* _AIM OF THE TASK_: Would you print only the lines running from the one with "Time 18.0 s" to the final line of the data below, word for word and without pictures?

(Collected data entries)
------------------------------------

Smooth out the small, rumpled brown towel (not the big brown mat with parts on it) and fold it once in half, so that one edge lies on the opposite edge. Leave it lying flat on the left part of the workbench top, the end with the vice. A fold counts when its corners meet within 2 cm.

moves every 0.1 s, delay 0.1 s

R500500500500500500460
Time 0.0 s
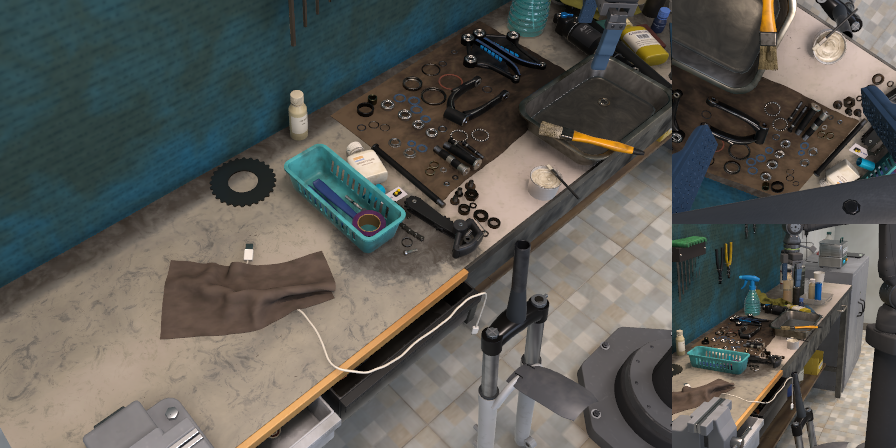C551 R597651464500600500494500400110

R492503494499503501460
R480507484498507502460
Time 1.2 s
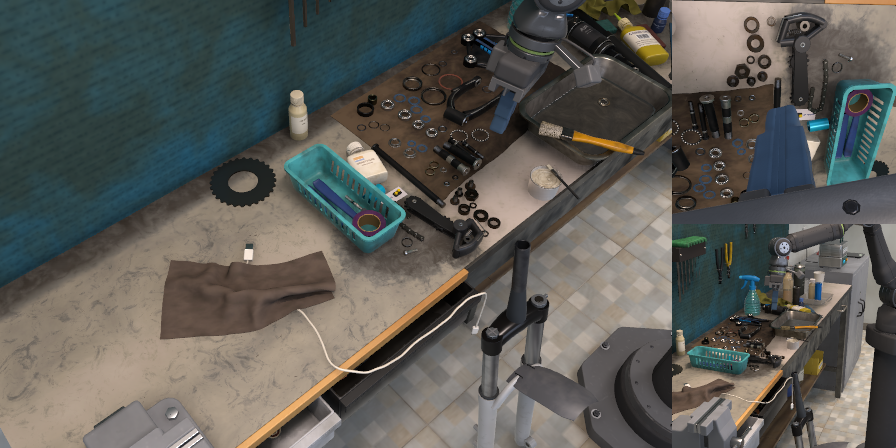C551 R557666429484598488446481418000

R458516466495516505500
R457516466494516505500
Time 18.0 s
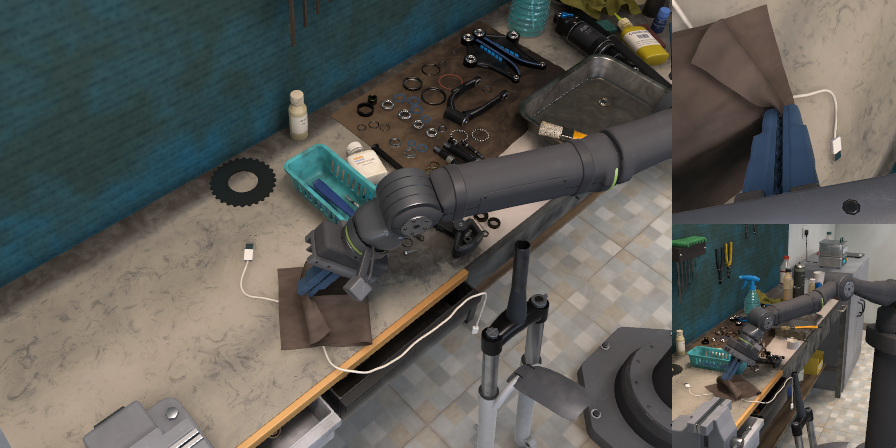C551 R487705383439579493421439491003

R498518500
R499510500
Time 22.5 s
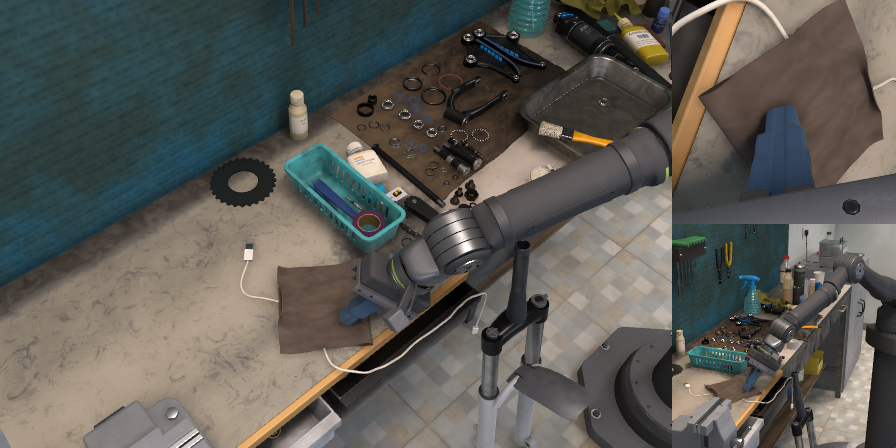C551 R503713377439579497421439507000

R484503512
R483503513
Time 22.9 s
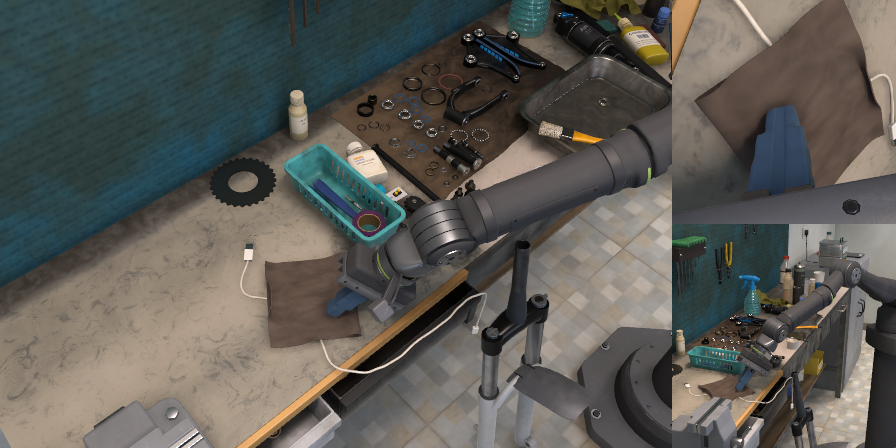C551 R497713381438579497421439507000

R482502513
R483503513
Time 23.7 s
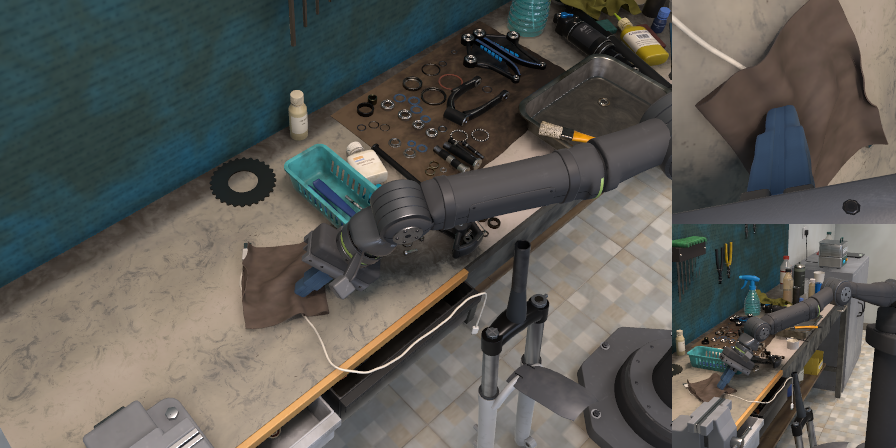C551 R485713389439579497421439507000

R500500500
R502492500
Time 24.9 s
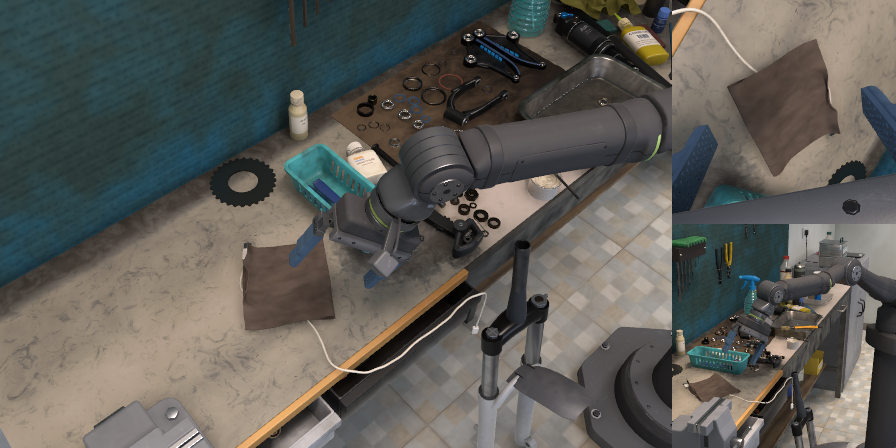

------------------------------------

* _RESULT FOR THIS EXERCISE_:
Time 18.0 s
C551 R487705383439579493421439491003

R498518500
R499510500
Time 22.5 s
C551 R503713377439579497421439507000

R484503512
R483503513
Time 22.9 s
C551 R497713381438579497421439507000

R482502513
R483503513
Time 23.7 s
C551 R485713389439579497421439507000

R500500500
R502492500
Time 24.9 s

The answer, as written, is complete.